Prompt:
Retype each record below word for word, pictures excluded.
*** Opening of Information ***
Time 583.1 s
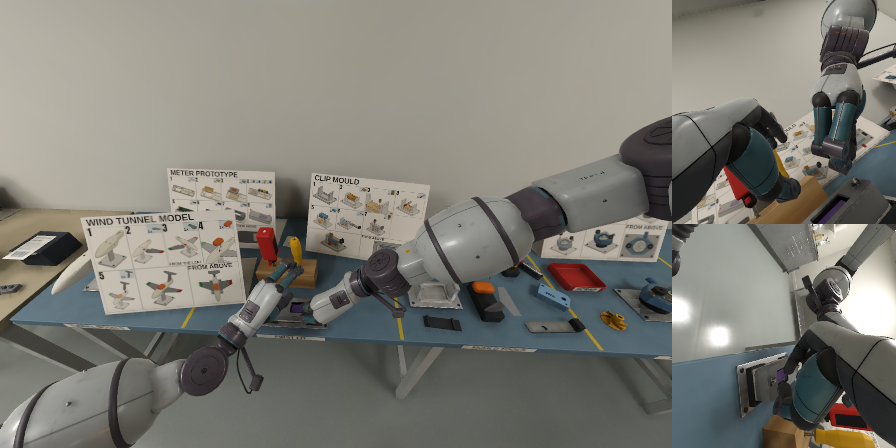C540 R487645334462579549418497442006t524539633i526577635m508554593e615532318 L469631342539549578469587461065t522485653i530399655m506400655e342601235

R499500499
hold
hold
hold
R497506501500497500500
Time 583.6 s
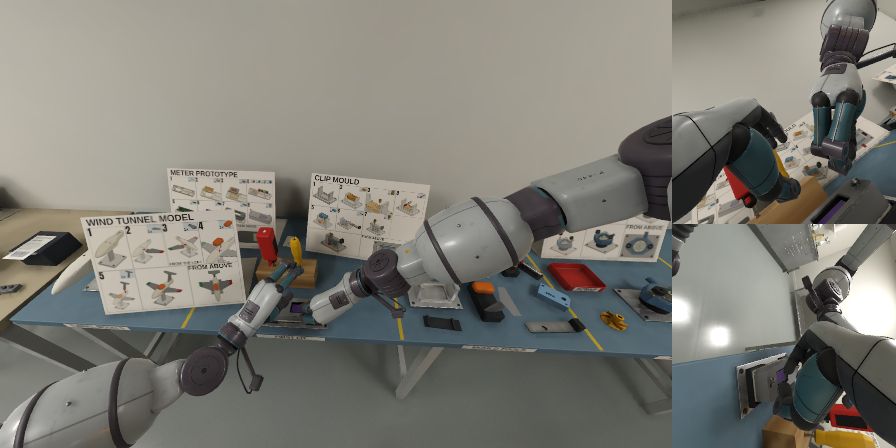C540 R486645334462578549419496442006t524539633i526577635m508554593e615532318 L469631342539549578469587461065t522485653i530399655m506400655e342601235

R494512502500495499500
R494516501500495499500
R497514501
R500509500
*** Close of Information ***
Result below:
Time 583.1 s
C540 R487645334462579549418497442006t524539633i526577635m508554593e615532318 L469631342539549578469587461065t522485653i530399655m506400655e342601235

R499500499
hold
hold
hold
R497506501500497500500
Time 583.6 s
C540 R486645334462578549419496442006t524539633i526577635m508554593e615532318 L469631342539549578469587461065t522485653i530399655m506400655e342601235

R494512502500495499500
R494516501500495499500
R497514501
R500509500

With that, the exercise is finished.